Document Type : Research Paper
Abstract
Investigation and Simulation of Upper-Gotvand Dam Challenge and Management Solutions
Introduction
Upper Gotvand dam is one of the Iran’s largest dams, has been constructed on Karun River, southwest of the country. This dam has been located in the distance of 380 kilometers from the outfall of Karun River and 12 km northeast of Gotvand city, in Khuzestan Province. The important and well-known challenge about Gotvand, is the existence of massive salt formations (known as Gachsaran formation) in the dam reservoir that have been raised from the beginning of its impoundment. Predicted that with the submergence of these formations, the reservoir water be salted and caused extremely undesirable environmental consequences at the downstream.
In order to attainment of proper operational options, the reservoir salinity stratification studies should be done. By implementation of reservoir water quality management, water can be extracted from different layers and also, the saline layers directed outside the reservoir as a water flow with lower concentrations and the risks of using saline water at downstream, can be prevented. On the other hand reservoir water quality management and assessment of its feasibility, need a comprehensive knowledge of the flow hydrodynamic coupled with salinity stratification and salt accumulation process in the reservoir. Hence, the main objectives of this study, are three-dimensional simulation of hydrodynamics and salinity/temperature stratification of Gotvand dam reservoir and presentation of the management solutions to attain this goal.
This study investigates the feasibility of reservoir quality management, regarding to the present challenge, by three-dimensional simulation of hydrodynamics and salinity of Gotvand dam reservoir and predicts the future situation, also provides management strategies. The main innovations of the presented study, include the three-dimensional simulation of hydrodynamics and salinity of Gotvand dam reservoir, calibration of dissolution rate of salt formations by using of the remarkable measured data at dam reservoir and presentation of management strategies.
Methodology
Hydrodynamic and salinity/thermal stratification in dam reservoir, is a three-dimensional phenomenon, hence for exact calculation of variables at the surface and depth, a three-dimensional model is required. Also, the position of salt formations in the dam reservoir (which have spread on one side of the reservoir) and the need for stratification calculations in depth, necessitate application of a three-dimensional model. In this study, for simulation the mentioned phenomenon, a commercial model which has been developed by the Danish Hydraulic Institute (DHI) was used. MIKE 3 introduced since 1998 and due to its great capabilities in simulation of flow hydrodynamics and water quality, have been used in several studies. Three-dimensional simulation of hydrodynamics and salinity/thermal stratification of the Gotvand dam reservoir needs various data and parameters.

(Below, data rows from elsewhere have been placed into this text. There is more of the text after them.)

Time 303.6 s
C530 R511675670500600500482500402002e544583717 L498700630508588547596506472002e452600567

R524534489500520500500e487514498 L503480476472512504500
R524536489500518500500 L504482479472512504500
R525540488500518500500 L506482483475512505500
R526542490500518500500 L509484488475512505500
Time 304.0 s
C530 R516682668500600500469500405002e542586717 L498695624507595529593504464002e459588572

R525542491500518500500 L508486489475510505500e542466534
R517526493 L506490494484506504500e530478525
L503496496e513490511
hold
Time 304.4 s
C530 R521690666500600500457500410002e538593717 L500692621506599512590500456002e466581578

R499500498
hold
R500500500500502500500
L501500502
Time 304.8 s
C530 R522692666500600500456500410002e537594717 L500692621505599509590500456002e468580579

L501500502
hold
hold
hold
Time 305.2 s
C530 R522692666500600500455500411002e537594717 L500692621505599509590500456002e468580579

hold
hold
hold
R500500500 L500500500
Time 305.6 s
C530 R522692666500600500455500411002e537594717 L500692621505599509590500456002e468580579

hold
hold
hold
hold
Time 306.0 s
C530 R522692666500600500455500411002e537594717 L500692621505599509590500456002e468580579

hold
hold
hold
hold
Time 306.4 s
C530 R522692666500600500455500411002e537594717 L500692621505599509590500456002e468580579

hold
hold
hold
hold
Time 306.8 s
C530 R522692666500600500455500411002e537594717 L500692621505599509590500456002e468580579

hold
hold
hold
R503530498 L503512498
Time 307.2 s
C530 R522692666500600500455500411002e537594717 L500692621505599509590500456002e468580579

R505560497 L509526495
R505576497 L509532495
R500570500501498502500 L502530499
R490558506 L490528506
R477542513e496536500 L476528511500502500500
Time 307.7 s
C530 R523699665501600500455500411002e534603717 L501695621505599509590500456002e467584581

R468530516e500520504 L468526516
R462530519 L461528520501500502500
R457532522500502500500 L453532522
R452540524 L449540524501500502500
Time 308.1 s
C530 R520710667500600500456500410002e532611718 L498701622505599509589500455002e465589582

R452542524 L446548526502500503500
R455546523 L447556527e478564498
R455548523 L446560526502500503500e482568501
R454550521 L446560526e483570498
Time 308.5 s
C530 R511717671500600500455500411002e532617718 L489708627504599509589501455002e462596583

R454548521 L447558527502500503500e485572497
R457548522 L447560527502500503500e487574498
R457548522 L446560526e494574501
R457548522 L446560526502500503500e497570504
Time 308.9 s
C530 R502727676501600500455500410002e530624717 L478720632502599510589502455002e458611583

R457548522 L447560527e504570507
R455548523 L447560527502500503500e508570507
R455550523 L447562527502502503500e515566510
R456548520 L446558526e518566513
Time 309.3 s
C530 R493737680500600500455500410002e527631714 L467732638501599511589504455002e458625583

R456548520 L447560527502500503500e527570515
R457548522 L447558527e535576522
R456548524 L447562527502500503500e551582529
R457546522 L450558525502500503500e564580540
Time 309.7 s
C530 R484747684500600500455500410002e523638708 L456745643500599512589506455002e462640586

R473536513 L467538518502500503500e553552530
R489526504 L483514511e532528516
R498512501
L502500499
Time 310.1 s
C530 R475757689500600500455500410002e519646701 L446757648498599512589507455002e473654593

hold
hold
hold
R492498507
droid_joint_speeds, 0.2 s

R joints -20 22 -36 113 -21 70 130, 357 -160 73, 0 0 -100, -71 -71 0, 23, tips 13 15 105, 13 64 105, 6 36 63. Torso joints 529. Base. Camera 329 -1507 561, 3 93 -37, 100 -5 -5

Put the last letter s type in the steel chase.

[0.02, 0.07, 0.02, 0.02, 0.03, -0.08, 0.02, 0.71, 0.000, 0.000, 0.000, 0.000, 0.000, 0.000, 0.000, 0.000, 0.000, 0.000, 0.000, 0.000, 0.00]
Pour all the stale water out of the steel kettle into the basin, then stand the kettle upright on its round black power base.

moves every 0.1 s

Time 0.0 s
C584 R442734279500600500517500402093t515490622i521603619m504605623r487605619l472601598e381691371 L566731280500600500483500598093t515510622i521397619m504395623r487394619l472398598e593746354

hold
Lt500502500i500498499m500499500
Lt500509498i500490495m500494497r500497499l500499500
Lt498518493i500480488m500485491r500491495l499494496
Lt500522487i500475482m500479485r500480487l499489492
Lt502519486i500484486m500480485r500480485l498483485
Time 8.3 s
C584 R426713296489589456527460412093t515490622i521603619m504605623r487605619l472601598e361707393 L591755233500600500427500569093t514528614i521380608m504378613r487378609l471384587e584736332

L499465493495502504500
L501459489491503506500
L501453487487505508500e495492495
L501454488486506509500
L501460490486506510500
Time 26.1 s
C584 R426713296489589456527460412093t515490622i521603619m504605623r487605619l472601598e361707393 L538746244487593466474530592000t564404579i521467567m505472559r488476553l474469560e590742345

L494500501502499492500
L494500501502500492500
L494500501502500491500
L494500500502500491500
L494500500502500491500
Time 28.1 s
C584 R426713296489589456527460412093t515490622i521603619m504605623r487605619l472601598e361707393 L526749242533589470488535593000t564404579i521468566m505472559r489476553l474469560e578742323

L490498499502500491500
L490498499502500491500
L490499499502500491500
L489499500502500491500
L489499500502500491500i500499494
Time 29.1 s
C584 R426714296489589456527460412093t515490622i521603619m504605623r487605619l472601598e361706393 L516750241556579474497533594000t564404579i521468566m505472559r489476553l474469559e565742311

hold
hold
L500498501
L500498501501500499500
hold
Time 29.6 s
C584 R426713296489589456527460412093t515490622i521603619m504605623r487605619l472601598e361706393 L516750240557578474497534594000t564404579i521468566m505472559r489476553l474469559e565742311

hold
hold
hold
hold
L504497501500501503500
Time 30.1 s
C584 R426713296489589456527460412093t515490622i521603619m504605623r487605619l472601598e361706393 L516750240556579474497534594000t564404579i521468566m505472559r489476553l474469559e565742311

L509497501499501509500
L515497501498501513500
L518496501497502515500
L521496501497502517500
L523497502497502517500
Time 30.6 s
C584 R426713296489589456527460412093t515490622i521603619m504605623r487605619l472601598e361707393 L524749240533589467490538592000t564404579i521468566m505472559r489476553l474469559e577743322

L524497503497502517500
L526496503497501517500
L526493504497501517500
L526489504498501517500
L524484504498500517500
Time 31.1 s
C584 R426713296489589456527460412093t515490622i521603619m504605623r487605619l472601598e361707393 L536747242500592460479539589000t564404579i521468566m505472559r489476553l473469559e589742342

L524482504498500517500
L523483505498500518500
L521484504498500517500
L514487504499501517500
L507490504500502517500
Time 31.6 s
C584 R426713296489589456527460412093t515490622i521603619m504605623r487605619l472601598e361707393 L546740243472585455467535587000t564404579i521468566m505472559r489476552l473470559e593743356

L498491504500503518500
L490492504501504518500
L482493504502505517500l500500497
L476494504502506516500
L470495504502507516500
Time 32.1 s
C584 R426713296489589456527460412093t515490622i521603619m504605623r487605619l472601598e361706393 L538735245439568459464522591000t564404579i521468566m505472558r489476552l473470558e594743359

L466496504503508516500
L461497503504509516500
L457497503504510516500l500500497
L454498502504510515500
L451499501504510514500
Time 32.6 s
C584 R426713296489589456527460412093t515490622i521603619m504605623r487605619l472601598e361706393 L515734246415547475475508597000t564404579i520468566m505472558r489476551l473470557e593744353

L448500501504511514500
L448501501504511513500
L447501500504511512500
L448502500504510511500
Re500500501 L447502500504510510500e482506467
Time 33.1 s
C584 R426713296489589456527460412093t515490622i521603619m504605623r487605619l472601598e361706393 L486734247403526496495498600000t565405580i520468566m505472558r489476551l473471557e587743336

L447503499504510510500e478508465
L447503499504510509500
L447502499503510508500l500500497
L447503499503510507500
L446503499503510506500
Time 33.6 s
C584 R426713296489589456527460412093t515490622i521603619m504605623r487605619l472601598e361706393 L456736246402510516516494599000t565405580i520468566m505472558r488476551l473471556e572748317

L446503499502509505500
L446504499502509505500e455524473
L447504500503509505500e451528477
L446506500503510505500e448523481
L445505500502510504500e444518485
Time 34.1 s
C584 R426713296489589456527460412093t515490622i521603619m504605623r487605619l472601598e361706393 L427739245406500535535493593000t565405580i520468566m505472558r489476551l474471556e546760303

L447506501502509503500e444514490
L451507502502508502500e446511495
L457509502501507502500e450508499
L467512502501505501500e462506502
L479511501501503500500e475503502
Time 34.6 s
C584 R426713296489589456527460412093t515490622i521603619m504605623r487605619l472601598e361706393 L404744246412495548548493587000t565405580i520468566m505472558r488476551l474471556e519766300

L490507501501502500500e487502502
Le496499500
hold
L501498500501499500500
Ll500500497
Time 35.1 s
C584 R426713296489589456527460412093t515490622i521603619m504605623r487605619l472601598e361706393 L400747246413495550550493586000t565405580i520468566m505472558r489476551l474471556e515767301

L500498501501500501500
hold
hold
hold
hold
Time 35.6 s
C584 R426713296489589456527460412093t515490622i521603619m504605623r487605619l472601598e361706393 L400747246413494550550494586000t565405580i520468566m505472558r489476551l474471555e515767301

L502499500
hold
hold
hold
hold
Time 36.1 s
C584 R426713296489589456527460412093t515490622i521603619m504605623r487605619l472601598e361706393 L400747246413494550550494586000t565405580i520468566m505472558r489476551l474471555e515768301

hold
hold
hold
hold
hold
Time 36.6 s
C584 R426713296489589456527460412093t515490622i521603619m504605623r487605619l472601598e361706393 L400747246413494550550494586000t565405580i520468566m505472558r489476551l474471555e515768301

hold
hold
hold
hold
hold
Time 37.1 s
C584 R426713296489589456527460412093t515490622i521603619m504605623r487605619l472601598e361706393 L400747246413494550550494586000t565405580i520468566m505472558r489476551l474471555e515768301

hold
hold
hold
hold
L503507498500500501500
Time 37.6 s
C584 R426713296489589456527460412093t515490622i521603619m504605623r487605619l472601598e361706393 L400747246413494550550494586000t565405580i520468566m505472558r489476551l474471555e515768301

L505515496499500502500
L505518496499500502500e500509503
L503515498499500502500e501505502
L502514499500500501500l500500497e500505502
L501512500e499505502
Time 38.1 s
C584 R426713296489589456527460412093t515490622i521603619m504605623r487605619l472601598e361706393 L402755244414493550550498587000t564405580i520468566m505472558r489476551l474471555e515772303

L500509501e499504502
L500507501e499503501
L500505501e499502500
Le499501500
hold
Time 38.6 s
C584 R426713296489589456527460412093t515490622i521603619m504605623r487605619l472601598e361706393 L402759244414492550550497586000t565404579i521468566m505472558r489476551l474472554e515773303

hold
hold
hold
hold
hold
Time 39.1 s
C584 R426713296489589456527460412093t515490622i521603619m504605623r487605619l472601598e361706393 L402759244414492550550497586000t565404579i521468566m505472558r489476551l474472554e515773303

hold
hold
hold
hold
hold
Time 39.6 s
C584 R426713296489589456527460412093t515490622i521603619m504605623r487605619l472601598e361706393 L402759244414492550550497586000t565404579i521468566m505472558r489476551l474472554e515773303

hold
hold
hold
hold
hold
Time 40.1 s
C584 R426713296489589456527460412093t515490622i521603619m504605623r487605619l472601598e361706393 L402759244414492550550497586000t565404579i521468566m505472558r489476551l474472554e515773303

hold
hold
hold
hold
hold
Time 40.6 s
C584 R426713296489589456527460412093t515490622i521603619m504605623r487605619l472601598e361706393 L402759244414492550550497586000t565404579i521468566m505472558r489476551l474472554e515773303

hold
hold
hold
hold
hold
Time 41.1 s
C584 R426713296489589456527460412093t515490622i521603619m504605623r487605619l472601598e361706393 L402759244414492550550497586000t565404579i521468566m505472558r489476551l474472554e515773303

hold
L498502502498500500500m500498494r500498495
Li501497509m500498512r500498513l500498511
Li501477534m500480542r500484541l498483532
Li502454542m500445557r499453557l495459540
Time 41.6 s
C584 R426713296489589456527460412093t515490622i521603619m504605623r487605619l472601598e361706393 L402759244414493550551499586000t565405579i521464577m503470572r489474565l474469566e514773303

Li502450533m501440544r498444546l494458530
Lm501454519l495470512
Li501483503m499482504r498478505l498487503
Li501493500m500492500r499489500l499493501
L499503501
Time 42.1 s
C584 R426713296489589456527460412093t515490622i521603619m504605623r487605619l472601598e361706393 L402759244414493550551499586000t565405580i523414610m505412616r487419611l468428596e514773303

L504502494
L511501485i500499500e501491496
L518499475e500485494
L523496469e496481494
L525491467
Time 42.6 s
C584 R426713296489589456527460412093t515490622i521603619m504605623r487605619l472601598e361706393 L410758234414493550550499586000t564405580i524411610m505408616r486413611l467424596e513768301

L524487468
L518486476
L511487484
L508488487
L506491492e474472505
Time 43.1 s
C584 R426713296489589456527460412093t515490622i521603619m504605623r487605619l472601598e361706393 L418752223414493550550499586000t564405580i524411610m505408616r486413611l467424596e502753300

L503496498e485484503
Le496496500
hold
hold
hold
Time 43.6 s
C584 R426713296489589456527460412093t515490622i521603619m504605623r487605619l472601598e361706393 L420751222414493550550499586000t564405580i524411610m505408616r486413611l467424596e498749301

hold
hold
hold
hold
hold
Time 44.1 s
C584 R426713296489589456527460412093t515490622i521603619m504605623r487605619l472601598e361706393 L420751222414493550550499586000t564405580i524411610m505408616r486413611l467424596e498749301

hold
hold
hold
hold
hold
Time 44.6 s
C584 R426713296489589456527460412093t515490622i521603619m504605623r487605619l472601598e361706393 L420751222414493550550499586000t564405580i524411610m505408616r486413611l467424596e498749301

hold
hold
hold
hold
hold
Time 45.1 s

It worth to mention that, for provision, verification and preparation of required data, too much time and cost were spent, which is one of the strengths of this study.
In order to generate the horizontal mesh of the solution domain, two types of grids have been used: flexible rectangular and triangular grids. The main path of the river covered by high-density rectangular grids and the reservoir surface by triangular ones. In order to create the vertical mesh of solution domain 46 depth layers were selected, a combination of 40 Z-Level layers and six Sigma layers with equal thickness.
Salinity sources were placed at the exact location of salt formations in the reality, in order to consider dissolution of these formations in the model. The point sources covered the entire surface of salt formations with consideration of the wall slope with a distance of 50 meters and 5 meters height difference.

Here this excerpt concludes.